Vernakalant in the Management of Atrial Fibrillation

Judy WM Cheng, PharmD MPH FCCP BCPS

Professor of Pharmacy Practice, Massachusetts College of Pharmacy and Health Sciences; Clinical Pharmacist, Brigham and Women's Hospital, Boston, MA

Reprints: Dr. Cheng, Massachusetts College of Pharmacy and Health Sciences, 179 Longwood Ave., Boston, MA 02115, fax 617/732-2244, judy.cheng{at}mcphs.edu

OBJECTIVE: To review the pharmacology and clinical evidence of the use of vernakalant in the management of atrial fibrillation (AF).

DATA SOURCES: Peer-reviewed articles published in the English language were identified from MEDLINE and Current Contents databases (both 1966-March 5, 2008) using the search terms RSD 1235 and vernakalant. Citations from available articles and recent meeting abstracts were reviewed for additional references. During the preparation of this article, vernakalant was being reviewed by the Food and Drug Administration (FDA). Therefore, information posted on the FDA Web site was also evaluated.

STUDY SELECTION AND DATA EXTRACTION: Phase 2 and Phase 3 clinical studies of both intravenous and oral vernakalant were reviewed. The design and results of the studies were critically evaluated.

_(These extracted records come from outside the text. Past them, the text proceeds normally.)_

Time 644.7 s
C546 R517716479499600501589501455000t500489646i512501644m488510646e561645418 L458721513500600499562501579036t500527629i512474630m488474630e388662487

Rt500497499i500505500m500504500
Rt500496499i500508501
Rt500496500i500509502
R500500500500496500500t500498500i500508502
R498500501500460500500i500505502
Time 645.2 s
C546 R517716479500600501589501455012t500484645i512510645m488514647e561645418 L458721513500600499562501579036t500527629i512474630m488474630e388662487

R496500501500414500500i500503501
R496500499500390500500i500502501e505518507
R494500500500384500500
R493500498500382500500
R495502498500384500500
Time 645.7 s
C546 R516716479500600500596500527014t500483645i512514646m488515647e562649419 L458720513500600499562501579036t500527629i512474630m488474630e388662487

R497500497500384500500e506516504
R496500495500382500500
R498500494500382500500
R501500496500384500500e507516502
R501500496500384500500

DATA SYNTHESIS: Vernakalant is a sodium and ultra-rapid potassium channel blocker with atrial selective effects. In 2 clinical studies evaluating use of intravenous vernakalant in cardioversion of patients with recent-onset AF, vernakalant improved the chance of restoration of normal sinus rhythm (combined results 51% vs 3.8% with placebo; p < 0.001). In postoperative AF, intravenous vernakalant also improved the chance of restoration of normal sinus rhythm (45% vs 15% with placebo; p = 0.0002). Early Phase 2 studies demonstrated that oral vernakalant 300 mg or 600 mg twice daily successfully maintained sinus rhythm compared with placebo. No proarrhythmias relating to vernakalant have been reported to date. Common adverse effects include dysgeusia, sneezing, and paresthesia.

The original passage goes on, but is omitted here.